President Obama has been in office for 100+ days and has shown considerable ambition in tackling the credit crisis and recession. US economist Philip Marey from Rabobank’s Financial Markets Research department, discusses the effectiveness of Obama’s policies.

Team Obama to the rescue
With the fall of Lehman in September 2008, the credit crisis intensified and the US recession deepened. In its final months, the Bush administration lacked the mandate and drive to get things done. After the elections, a political vacuum persisted until Obama took office. However, in the first 100 days of his presidency we have seen a number of promising initiatives. A US$787 billion economic stimulus package was negotiated with Congress to support the economy. 
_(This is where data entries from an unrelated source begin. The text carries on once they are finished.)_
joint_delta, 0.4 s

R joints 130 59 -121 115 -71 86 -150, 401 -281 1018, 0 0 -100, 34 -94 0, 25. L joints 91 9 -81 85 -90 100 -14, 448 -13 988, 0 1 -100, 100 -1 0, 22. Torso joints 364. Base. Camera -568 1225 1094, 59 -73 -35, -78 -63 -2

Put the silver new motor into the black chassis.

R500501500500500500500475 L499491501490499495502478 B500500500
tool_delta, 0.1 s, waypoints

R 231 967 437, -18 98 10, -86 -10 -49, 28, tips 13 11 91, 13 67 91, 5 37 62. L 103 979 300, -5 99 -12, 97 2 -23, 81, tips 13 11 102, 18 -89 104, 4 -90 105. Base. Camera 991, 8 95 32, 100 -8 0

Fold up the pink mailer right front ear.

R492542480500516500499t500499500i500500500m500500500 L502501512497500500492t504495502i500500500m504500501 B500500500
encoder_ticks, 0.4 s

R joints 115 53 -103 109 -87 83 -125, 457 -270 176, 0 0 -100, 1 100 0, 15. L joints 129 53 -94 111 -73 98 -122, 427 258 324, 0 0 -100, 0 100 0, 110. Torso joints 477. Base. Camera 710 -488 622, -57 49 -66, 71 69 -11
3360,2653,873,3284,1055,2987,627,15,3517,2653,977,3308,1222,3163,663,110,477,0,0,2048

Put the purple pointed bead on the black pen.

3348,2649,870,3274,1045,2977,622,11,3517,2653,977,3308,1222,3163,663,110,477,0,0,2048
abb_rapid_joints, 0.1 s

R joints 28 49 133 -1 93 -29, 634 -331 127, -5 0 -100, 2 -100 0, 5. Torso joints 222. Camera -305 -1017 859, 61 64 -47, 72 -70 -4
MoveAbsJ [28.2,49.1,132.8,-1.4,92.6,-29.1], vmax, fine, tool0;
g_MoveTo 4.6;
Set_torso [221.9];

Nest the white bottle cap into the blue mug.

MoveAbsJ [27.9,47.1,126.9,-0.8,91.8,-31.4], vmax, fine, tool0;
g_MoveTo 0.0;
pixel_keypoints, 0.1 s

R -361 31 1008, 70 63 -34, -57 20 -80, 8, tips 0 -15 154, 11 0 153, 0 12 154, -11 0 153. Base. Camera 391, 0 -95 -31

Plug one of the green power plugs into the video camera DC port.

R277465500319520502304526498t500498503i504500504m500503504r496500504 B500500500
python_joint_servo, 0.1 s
Moreover, a Financial Stability Plan (FSP) was revealed that rests on four pillars:

  • A Public-Private Investment Program (PPIP) should remove ‘toxic assets’ from the balance sheets of banks.
  • An extension of the Fed’s Term Asset-backed securities Loan Facility (TALF) should help investors purchase toxic assets, in addition to asset-backed securities based on loans to consumers and small business.
  • A stabilisation of the housing market through the reduction of monthly mortgage payments.
  • A recapitalisation of banks that fail their stress test.

Weak spots
Unfortunately, there are some flaws in the rescue plans. Due to political concessions, the economic stimulus package lacks cohesion. And, its effect will be smoothed out over 2009 and 2010, instead of delivering the intended ‘Big Bang’ to jump-start the economy. 

Secondly, the stress tests have been based on economic scenarios that seem a bit too optimistic, which may reduce the credibility of the test results. Finally, the anti-Wall Street rhetoric from politicians and policy-makers has led to the introduction of ‘political risk’ into the equations of investors. As a result, potential participants in PPIP and TALF are hesitant because of current and future government intervention. 

We have seen a lot more drive and vision from the Obama administration than from the previous administration in dealing with the credit crisis and recession. However, we still have a long way to go before the financial system is healthy again and the US economy returns to a sustainable growth path.

Financial Markets Research (FMR) is the research department of Rabobank International’s Global Financial Markets division and Philip Marey is the author of this article.